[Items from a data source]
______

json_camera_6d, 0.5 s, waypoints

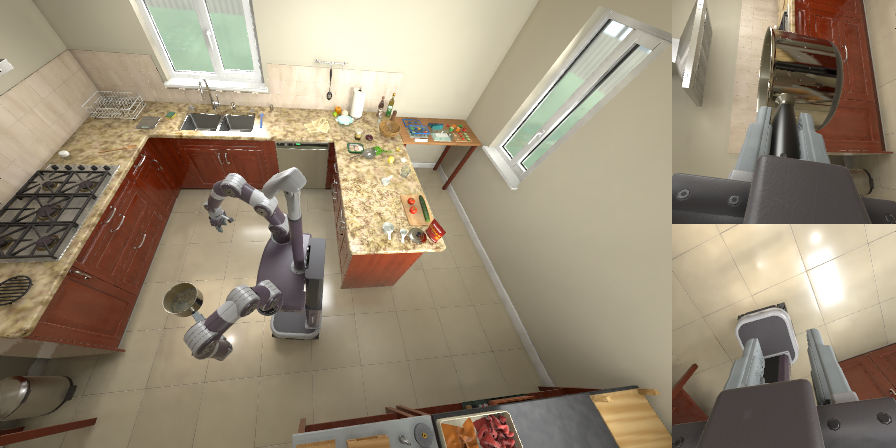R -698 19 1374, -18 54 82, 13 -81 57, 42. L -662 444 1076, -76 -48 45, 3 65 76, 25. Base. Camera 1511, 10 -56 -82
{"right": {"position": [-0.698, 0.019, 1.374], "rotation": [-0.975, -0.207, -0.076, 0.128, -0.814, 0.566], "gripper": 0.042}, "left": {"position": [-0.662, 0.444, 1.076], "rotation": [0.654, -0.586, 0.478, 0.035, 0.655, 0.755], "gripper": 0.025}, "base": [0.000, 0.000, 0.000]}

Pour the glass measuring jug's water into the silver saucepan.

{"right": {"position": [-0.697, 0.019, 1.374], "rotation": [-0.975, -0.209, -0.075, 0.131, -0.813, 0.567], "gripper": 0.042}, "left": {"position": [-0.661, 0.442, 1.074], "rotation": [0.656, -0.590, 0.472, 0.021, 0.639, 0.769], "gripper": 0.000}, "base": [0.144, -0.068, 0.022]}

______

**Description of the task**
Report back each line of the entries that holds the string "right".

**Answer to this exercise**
{"right": {"position": [-0.698, 0.019, 1.374], "rotation": [-0.975, -0.207, -0.076, 0.128, -0.814, 0.566], "gripper": 0.042}, "left": {"position": [-0.662, 0.444, 1.076], "rotation": [0.654, -0.586, 0.478, 0.035, 0.655, 0.755], "gripper": 0.025}, "base": [0.000, 0.000, 0.000]}
{"right": {"position": [-0.697, 0.019, 1.374], "rotation": [-0.975, -0.209, -0.075, 0.131, -0.813, 0.567], "gripper": 0.042}, "left": {"position": [-0.661, 0.442, 1.074], "rotation": [0.656, -0.590, 0.472, 0.021, 0.639, 0.769], "gripper": 0.000}, "base": [0.144, -0.068, 0.022]}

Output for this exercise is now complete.